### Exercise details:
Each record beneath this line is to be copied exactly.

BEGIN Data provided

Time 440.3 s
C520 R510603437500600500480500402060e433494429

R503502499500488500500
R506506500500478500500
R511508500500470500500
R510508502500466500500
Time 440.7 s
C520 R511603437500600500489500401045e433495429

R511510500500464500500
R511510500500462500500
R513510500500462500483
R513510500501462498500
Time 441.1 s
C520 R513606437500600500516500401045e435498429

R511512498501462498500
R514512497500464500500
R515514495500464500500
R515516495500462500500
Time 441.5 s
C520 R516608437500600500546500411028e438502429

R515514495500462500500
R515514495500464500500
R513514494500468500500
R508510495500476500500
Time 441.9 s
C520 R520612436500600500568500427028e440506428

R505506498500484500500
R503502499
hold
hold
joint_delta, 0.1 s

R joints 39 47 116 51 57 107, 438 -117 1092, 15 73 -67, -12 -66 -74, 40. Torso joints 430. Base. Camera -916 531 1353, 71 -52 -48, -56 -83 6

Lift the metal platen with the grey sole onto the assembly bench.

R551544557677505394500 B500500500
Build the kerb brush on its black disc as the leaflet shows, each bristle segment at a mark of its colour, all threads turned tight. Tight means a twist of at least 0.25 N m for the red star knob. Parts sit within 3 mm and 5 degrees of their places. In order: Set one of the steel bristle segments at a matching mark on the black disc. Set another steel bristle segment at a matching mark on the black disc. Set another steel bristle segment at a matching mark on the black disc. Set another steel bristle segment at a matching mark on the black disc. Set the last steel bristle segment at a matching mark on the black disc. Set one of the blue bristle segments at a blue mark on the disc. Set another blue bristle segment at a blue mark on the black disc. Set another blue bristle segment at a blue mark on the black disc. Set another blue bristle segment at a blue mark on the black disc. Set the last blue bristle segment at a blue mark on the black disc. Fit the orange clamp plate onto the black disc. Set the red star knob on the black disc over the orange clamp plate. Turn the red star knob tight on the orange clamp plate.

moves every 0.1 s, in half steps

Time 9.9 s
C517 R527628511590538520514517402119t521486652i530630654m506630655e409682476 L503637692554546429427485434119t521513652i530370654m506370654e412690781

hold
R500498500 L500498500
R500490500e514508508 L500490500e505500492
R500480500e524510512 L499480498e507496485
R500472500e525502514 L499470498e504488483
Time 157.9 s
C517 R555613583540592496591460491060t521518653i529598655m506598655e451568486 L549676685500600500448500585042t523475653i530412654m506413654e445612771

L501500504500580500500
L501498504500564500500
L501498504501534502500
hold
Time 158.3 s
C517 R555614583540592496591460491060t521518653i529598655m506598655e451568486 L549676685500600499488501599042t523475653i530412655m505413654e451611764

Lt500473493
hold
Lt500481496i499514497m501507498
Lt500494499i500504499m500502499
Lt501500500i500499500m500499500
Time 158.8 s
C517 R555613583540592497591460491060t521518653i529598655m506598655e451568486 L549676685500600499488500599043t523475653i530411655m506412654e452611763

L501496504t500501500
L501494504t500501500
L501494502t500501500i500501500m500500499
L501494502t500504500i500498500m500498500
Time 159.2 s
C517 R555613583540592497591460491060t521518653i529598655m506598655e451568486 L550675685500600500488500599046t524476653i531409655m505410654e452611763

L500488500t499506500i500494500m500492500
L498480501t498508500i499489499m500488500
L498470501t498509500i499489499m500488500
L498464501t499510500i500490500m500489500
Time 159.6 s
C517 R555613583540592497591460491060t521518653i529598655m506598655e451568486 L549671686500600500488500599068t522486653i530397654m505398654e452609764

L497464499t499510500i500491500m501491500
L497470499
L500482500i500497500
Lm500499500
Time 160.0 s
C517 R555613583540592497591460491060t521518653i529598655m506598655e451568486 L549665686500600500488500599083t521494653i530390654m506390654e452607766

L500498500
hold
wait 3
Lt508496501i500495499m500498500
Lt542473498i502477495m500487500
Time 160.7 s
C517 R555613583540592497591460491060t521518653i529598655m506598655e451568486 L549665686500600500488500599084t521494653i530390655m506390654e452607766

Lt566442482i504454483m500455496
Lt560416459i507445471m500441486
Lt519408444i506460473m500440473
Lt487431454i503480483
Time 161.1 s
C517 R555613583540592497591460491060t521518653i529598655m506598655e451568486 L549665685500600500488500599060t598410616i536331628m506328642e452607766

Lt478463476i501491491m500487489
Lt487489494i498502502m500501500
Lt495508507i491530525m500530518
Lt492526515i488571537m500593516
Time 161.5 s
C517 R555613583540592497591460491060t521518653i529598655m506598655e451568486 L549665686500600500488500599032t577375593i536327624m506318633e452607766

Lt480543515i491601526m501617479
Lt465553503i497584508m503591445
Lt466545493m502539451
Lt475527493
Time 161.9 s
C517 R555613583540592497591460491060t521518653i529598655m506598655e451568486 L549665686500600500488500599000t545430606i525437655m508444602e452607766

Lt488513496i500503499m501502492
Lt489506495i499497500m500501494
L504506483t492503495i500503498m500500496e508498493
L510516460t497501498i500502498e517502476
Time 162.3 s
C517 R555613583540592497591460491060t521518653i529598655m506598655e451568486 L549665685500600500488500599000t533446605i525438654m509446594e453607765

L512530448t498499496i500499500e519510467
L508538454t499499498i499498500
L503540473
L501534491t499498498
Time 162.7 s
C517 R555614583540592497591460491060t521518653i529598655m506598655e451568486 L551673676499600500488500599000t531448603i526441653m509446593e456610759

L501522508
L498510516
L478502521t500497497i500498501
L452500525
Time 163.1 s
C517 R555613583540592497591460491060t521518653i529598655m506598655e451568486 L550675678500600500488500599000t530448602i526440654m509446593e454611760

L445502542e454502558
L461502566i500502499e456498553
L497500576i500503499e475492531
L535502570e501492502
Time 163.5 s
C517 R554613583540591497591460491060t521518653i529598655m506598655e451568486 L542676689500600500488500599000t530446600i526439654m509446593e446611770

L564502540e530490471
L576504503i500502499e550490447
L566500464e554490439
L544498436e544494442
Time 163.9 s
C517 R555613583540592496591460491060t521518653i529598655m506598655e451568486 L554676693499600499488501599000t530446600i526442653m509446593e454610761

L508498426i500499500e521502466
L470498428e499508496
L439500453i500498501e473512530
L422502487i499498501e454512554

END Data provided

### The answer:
Time 440.3 s
C520 R510603437500600500480500402060e433494429

R503502499500488500500
R506506500500478500500
R511508500500470500500
R510508502500466500500
Time 440.7 s
C520 R511603437500600500489500401045e433495429

R511510500500464500500
R511510500500462500500
R513510500500462500483
R513510500501462498500
Time 441.1 s
C520 R513606437500600500516500401045e435498429

R511512498501462498500
R514512497500464500500
R515514495500464500500
R515516495500462500500
Time 441.5 s
C520 R516608437500600500546500411028e438502429

R515514495500462500500
R515514495500464500500
R513514494500468500500
R508510495500476500500
Time 441.9 s
C520 R520612436500600500568500427028e440506428

R505506498500484500500
R503502499
hold
hold
joint_delta, 0.1 s

R joints 39 47 116 51 57 107, 438 -117 1092, 15 73 -67, -12 -66 -74, 40. Torso joints 430. Base. Camera -916 531 1353, 71 -52 -48, -56 -83 6

Lift the metal platen with the grey sole onto the assembly bench.

R551544557677505394500 B500500500
Build the kerb brush on its black disc as the leaflet shows, each bristle segment at a mark of its colour, all threads turned tight. Tight means a twist of at least 0.25 N m for the red star knob. Parts sit within 3 mm and 5 degrees of their places. In order: Set one of the steel bristle segments at a matching mark on the black disc. Set another steel bristle segment at a matching mark on the black disc. Set another steel bristle segment at a matching mark on the black disc. Set another steel bristle segment at a matching mark on the black disc. Set the last steel bristle segment at a matching mark on the black disc. Set one of the blue bristle segments at a blue mark on the disc. Set another blue bristle segment at a blue mark on the black disc. Set another blue bristle segment at a blue mark on the black disc. Set another blue bristle segment at a blue mark on the black disc. Set the last blue bristle segment at a blue mark on the black disc. Fit the orange clamp plate onto the black disc. Set the red star knob on the black disc over the orange clamp plate. Turn the red star knob tight on the orange clamp plate.

moves every 0.1 s, in half steps

Time 9.9 s
C517 R527628511590538520514517402119t521486652i530630654m506630655e409682476 L503637692554546429427485434119t521513652i530370654m506370654e412690781

hold
R500498500 L500498500
R500490500e514508508 L500490500e505500492
R500480500e524510512 L499480498e507496485
R500472500e525502514 L499470498e504488483
Time 157.9 s
C517 R555613583540592496591460491060t521518653i529598655m506598655e451568486 L549676685500600500448500585042t523475653i530412654m506413654e445612771

L501500504500580500500
L501498504500564500500
L501498504501534502500
hold
Time 158.3 s
C517 R555614583540592496591460491060t521518653i529598655m506598655e451568486 L549676685500600499488501599042t523475653i530412655m505413654e451611764

Lt500473493
hold
Lt500481496i499514497m501507498
Lt500494499i500504499m500502499
Lt501500500i500499500m500499500
Time 158.8 s
C517 R555613583540592497591460491060t521518653i529598655m506598655e451568486 L549676685500600499488500599043t523475653i530411655m506412654e452611763

L501496504t500501500
L501494504t500501500
L501494502t500501500i500501500m500500499
L501494502t500504500i500498500m500498500
Time 159.2 s
C517 R555613583540592497591460491060t521518653i529598655m506598655e451568486 L550675685500600500488500599046t524476653i531409655m505410654e452611763

L500488500t499506500i500494500m500492500
L498480501t498508500i499489499m500488500
L498470501t498509500i499489499m500488500
L498464501t499510500i500490500m500489500
Time 159.6 s
C517 R555613583540592497591460491060t521518653i529598655m506598655e451568486 L549671686500600500488500599068t522486653i530397654m505398654e452609764

L497464499t499510500i500491500m501491500
L497470499
L500482500i500497500
Lm500499500
Time 160.0 s
C517 R555613583540592497591460491060t521518653i529598655m506598655e451568486 L549665686500600500488500599083t521494653i530390654m506390654e452607766

L500498500
hold
wait 3
Lt508496501i500495499m500498500
Lt542473498i502477495m500487500
Time 160.7 s
C517 R555613583540592497591460491060t521518653i529598655m506598655e451568486 L549665686500600500488500599084t521494653i530390655m506390654e452607766

Lt566442482i504454483m500455496
Lt560416459i507445471m500441486
Lt519408444i506460473m500440473
Lt487431454i503480483
Time 161.1 s
C517 R555613583540592497591460491060t521518653i529598655m506598655e451568486 L549665685500600500488500599060t598410616i536331628m506328642e452607766

Lt478463476i501491491m500487489
Lt487489494i498502502m500501500
Lt495508507i491530525m500530518
Lt492526515i488571537m500593516
Time 161.5 s
C517 R555613583540592497591460491060t521518653i529598655m506598655e451568486 L549665686500600500488500599032t577375593i536327624m506318633e452607766

Lt480543515i491601526m501617479
Lt465553503i497584508m503591445
Lt466545493m502539451
Lt475527493
Time 161.9 s
C517 R555613583540592497591460491060t521518653i529598655m506598655e451568486 L549665686500600500488500599000t545430606i525437655m508444602e452607766

Lt488513496i500503499m501502492
Lt489506495i499497500m500501494
L504506483t492503495i500503498m500500496e508498493
L510516460t497501498i500502498e517502476
Time 162.3 s
C517 R555613583540592497591460491060t521518653i529598655m506598655e451568486 L549665685500600500488500599000t533446605i525438654m509446594e453607765

L512530448t498499496i500499500e519510467
L508538454t499499498i499498500
L503540473
L501534491t499498498
Time 162.7 s
C517 R555614583540592497591460491060t521518653i529598655m506598655e451568486 L551673676499600500488500599000t531448603i526441653m509446593e456610759

L501522508
L498510516
L478502521t500497497i500498501
L452500525
Time 163.1 s
C517 R555613583540592497591460491060t521518653i529598655m506598655e451568486 L550675678500600500488500599000t530448602i526440654m509446593e454611760

L445502542e454502558
L461502566i500502499e456498553
L497500576i500503499e475492531
L535502570e501492502
Time 163.5 s
C517 R554613583540591497591460491060t521518653i529598655m506598655e451568486 L542676689500600500488500599000t530446600i526439654m509446593e446611770

L564502540e530490471
L576504503i500502499e550490447
L566500464e554490439
L544498436e544494442
Time 163.9 s
C517 R555613583540592496591460491060t521518653i529598655m506598655e451568486 L554676693499600499488501599000t530446600i526442653m509446593e454610761

L508498426i500499500e521502466
L470498428e499508496
L439500453i500498501e473512530
L422502487i499498501e454512554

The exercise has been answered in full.